Working in an interdisciplinary field during my PhD program presented certain challenges. Rather than focusing on a single problem and studying it in depth, the program requires (and enables) learning various skills from different fields, such as physics, statistics, machine learning, and visualisation. Each domain uses a different language and research methods which takes time to get accustomed to and master. A broad background also makes it harder to establish credibility in one or multiple fields simultaneously.

Regular exchanges with colleagues and supervisors, joining weekly group meetings, and taking on teaching responsibilities helped familiarise me with and deepen my knowledge in different fields. But the biggest motivation is seeing when a project works out and domain scientists find some great insight with the tools that we have built. It’s a great feeling when the work pays off, and immense motivation to keep going.

 

What are your future career plans and how do you see your PhD degree influencing your professional trajectory?

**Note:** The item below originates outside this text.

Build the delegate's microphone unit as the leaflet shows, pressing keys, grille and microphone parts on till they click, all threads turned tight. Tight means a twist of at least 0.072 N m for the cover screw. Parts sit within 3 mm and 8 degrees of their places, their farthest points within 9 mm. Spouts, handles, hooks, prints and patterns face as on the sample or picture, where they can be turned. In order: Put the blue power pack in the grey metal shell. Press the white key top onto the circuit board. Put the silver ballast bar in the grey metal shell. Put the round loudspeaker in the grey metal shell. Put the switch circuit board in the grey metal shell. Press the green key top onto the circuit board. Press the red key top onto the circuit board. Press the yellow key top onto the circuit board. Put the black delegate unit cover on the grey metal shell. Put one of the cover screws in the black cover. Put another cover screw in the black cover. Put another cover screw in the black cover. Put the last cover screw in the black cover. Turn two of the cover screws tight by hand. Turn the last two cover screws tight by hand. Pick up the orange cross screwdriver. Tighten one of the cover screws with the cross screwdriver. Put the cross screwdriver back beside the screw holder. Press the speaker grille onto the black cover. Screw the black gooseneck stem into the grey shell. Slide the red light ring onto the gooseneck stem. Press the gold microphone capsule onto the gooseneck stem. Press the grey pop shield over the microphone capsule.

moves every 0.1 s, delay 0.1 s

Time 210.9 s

I’m happy to have secured funding as a PostDoc researcher, which enables me to try to understand the origin and evolution of stellar structures in the Milky Way by employing and further developing tools built during my PhD. I plan to use SigMA and Uncover to construct a high-accuracy master catalog of stellar structures. This catalog will serve as a baseline for further investigations on the fundamental properties of all nearby stellar populations, which provides a unique laboratory for studying star and planet formation and evolution. 

Beyond that, a PhD in data science is a great foundation for many real-world applications where data has become a significant and abundant resource. The ability to manipulate and make sense of complex data sets is becoming increasingly important in many applied fields outside physics, such as finance, healthcare, and marketing. Therefore, obtaining a PhD in data science not only opens up exciting research opportunities but also provides a strong foundation for an impactful career in various industries.

 

Please tell us why you stay affiliated to the research network.

I’m happy to have secured funding from the FFG for a project at the Research Network Data Science. In the three-year project, which started in the autumn of last year, I aim to use the tools developed during my PhD to study further and understand the origin and evolution of star clusters in the Milky Way.